Researchers at the Max Planck Institute of Biochemistry and Ludwig-Maximilians-Universität München have developed a method to study spontaneous molecular interactions on biological membranes. Their method, called Mass-Sensitive Particle Tracking (MSPT), determines the movements and reactions of individual unlabeled proteins on biological membranes solely by their mass.
Cellular processes on membranes are often fast and short-lived. Molecules assemble briefly, separate again, interact with different partners and move along or through the membrane. It is therefore important to not only study static snapshots of these processes, but also to understand their dynamics.

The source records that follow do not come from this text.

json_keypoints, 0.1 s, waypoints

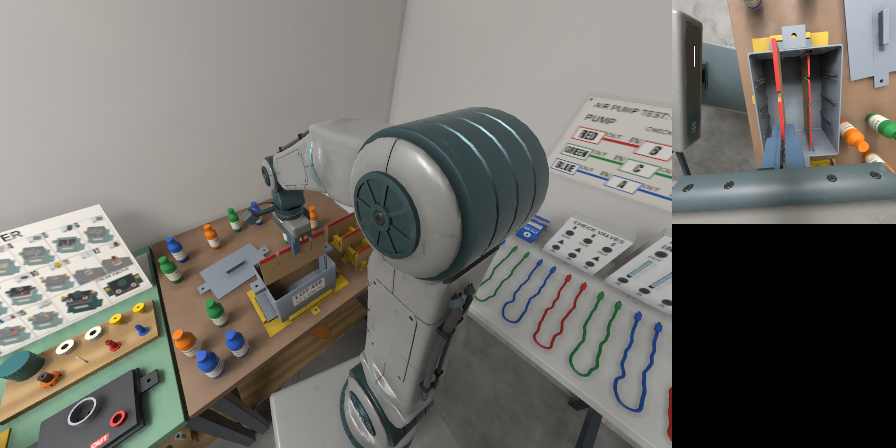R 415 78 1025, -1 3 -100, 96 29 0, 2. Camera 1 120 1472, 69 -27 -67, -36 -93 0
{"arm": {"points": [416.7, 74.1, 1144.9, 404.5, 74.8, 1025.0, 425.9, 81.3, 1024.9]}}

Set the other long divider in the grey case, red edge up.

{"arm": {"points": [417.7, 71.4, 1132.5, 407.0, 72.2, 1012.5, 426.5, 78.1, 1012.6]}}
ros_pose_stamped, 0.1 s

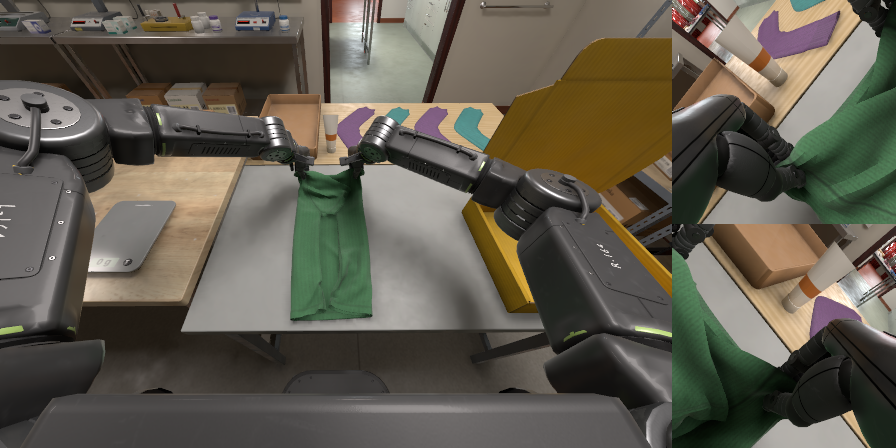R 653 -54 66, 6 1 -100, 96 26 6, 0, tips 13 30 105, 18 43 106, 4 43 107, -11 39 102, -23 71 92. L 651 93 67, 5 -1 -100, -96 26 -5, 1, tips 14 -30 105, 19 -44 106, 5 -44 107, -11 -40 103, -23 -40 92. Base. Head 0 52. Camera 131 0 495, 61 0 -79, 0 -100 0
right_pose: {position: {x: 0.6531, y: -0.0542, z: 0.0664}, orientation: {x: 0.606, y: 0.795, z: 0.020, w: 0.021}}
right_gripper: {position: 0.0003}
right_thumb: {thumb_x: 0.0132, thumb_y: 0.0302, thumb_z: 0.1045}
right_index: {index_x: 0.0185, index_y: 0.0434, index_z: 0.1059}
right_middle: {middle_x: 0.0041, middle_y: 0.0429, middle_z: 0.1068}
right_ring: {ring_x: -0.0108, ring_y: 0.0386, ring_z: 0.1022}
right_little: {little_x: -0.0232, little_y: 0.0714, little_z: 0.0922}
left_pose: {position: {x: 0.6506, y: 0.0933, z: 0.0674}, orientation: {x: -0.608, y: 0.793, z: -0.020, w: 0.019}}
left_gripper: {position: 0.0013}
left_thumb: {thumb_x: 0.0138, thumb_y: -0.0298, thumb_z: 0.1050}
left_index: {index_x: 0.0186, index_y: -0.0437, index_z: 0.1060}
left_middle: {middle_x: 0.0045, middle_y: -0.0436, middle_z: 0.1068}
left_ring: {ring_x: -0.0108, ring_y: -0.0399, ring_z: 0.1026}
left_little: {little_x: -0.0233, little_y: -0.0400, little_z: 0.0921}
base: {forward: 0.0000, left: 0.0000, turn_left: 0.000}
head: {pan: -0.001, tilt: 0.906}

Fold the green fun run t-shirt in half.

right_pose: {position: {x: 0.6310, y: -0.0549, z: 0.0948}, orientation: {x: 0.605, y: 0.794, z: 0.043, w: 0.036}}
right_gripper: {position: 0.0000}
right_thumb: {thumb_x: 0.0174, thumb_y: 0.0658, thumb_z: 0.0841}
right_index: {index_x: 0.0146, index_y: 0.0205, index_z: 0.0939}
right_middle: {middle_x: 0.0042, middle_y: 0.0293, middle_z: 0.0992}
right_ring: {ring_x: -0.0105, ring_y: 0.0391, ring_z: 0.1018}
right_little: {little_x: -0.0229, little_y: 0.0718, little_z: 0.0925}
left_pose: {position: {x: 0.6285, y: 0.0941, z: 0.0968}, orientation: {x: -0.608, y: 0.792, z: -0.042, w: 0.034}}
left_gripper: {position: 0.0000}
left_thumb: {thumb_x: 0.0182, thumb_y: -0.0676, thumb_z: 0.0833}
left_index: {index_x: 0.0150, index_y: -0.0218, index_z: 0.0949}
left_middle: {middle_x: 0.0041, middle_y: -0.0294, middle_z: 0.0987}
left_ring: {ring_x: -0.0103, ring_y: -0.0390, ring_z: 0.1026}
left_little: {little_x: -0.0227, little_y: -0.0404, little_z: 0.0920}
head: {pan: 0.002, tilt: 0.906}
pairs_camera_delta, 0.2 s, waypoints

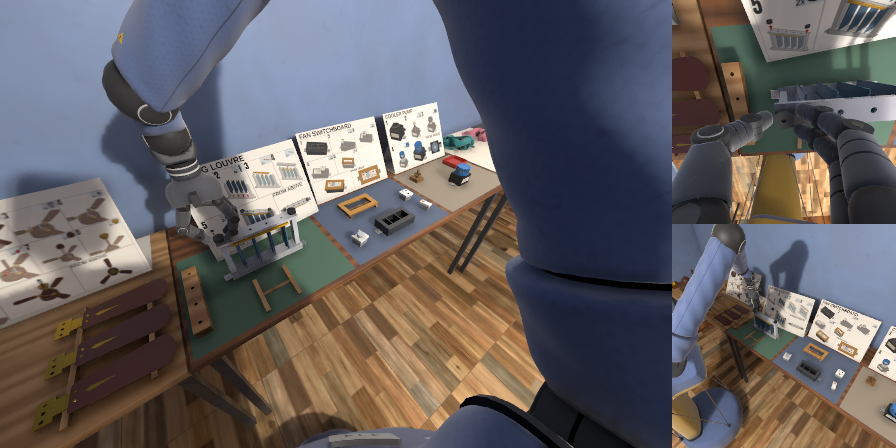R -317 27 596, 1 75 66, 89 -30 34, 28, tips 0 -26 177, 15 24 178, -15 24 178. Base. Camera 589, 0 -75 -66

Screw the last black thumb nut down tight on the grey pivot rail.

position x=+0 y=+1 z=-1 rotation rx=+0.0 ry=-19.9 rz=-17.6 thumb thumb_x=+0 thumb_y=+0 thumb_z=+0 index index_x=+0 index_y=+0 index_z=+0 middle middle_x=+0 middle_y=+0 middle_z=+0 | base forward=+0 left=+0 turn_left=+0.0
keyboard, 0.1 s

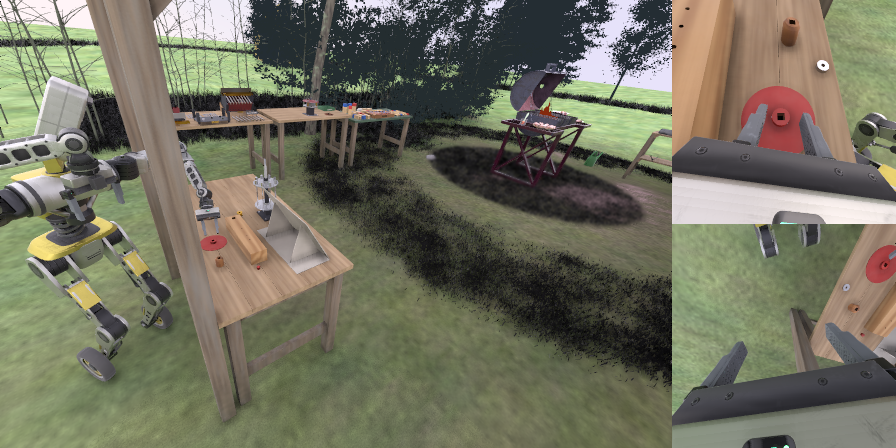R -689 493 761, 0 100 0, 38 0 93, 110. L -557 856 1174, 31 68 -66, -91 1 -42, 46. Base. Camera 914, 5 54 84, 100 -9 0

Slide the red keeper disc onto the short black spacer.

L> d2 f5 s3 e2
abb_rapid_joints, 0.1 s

The starting point for the team was recent advancements in mass photometry. What is new about MSPT is that the dynamics of membrane-associated proteins can now be tracked in their biologically plausible environment. In this process, individual proteins are identified by their molecular mass without the need for labeling. Frederik Steiert, one of the first authors of the paper published recently in Nature Methods, explains "We can now track directly on biological membranes what mass individual proteins have, how they move and how they interact. This allows us to study the dynamics of biological systems in greater detail." Analyzing dynamic processes is particularly important in biology as many processes at the membrane are transient.
The new method relies on videos in which individual proteins on membranes that have been made directly visible are recorded with a microscope. With the aid of analysis software, these proteins can be tracked and their scattering signal, and thus their mass, can be determined. This is currently possible for proteins with a molecular weight of at least 50 kDa.